Workshop on
AI-driven Semantic Communications
Connected with IEEE Vehicular Technology Conference (VTC2026-Spring),
9 June 2026, Nice, France
Connected with IEEE Vehicular Technology Conference (VTC2026-Spring),
9 June 2026, Nice, France
The wireless networks applications evolve from traditional human-driven and consumed applications with objective of maximizing data rates to AI-based applications for interaction of intelligent autonomous agents including machines, vehicles, and robots. Unlike humans, the autonomous agents do not require a perfect delivery of all raw bits at high data rate but rather need a proper understanding of delivered messages in the context of performed task or mission to be accomplished. This motivates to reconsider the concept of communication from bit-oriented to meaning-oriented communication networks in a resource efficient manner. Thus, the workshop targets the emerging topic of semantic communications, which facilitates reduction of communicated data and information required for a correct completion of the task or mission of autonomous agents. The semantic communications enable radio, computing, and energy efficient communication focused on delivery of only meaningful information between communicating agents. The semantic communications is also beneficial for generic agents even with multiple sensors and sources of information allowing to take a multimodality of real-life environments into account. In such case, an extraction and combination of the task/mission-related information from different sources enable further reductions in the communication burden, aiming to operate only with data beneficial for different applications. This goes hand-in hand with latest developments in generative AI enabling to recover potentially missing information on the receiver side. The workshop targets all aspects of semantic communication ranging from theoretical foundation, via resource management, system and network aspects, to integration to AI-native future networks.

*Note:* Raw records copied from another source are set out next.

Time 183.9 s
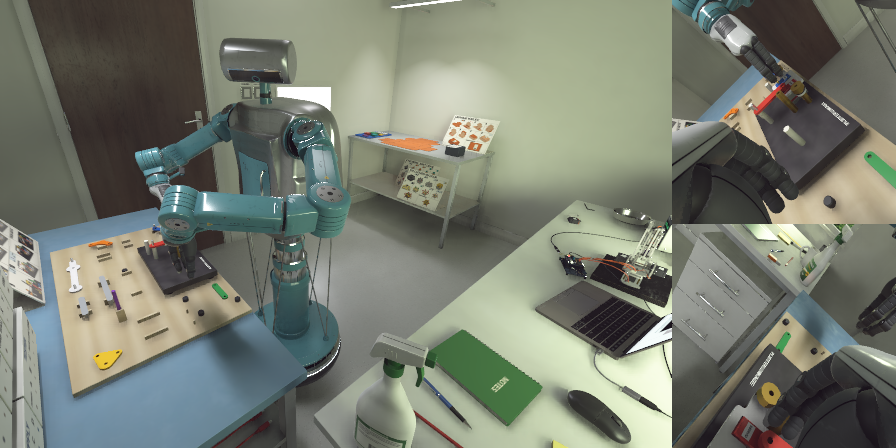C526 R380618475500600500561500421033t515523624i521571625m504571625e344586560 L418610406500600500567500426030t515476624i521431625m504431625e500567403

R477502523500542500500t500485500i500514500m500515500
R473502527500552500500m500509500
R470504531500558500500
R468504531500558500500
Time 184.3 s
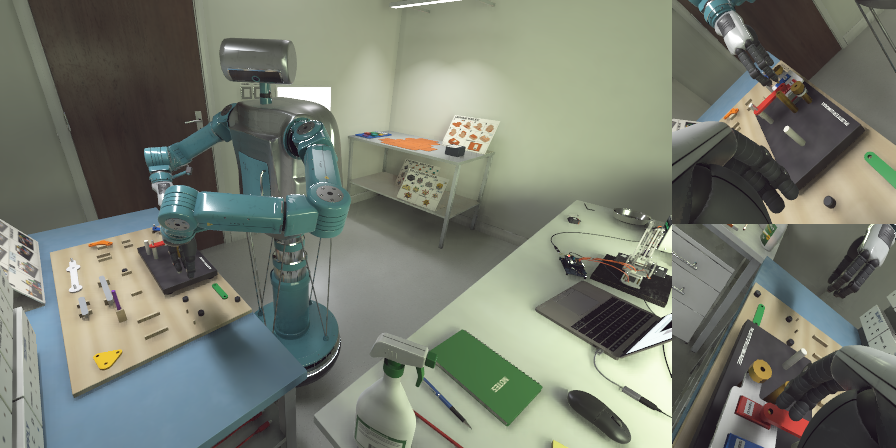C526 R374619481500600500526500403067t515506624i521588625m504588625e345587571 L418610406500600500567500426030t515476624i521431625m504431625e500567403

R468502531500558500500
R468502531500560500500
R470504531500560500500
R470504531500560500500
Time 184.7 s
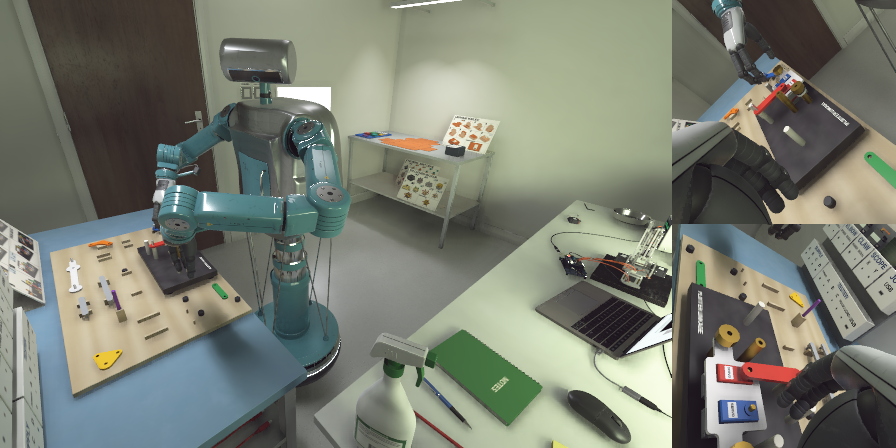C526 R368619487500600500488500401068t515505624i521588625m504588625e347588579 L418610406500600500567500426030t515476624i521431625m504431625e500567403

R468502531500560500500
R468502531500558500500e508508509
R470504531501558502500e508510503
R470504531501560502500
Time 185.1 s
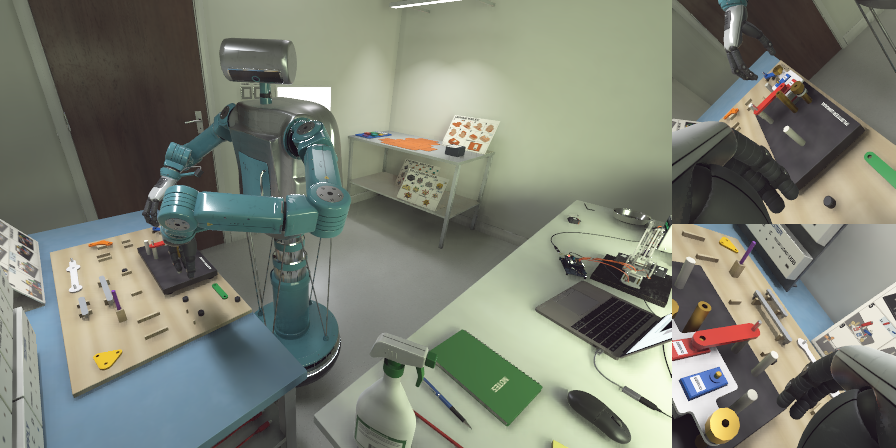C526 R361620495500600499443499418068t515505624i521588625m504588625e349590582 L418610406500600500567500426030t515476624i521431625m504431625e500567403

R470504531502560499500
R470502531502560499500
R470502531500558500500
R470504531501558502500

The workshop will provide insight into emerging topics of semantic communication considering theory, practice, as well as standardization. Topics of interest include, but are not limited to:
- Theoretical foundation for semantic communication
- Semantic representation and misalignment
- Semantic coding and signal processing
- Joint source and channel coding for semantic communications
- Semantic knowledge base construction and updating
- Protocols for semantic communication
- Communication and computing resource management for semantic communication
- Integration of semantic communication and edge/cloud computing
- Semantic communication for multi-modal data
- Semantic communication for multi-agent or multi-user systems
- AI/ML-driven optimization for semantic communications
- Gen-AI for semantic communication
- Network architectures for semantic communications
- End-to-end semantic communication systems
- Semantic communication for (beyond) 6G applications (autonomous systems, robotics, digital twins, metaverse, etc.)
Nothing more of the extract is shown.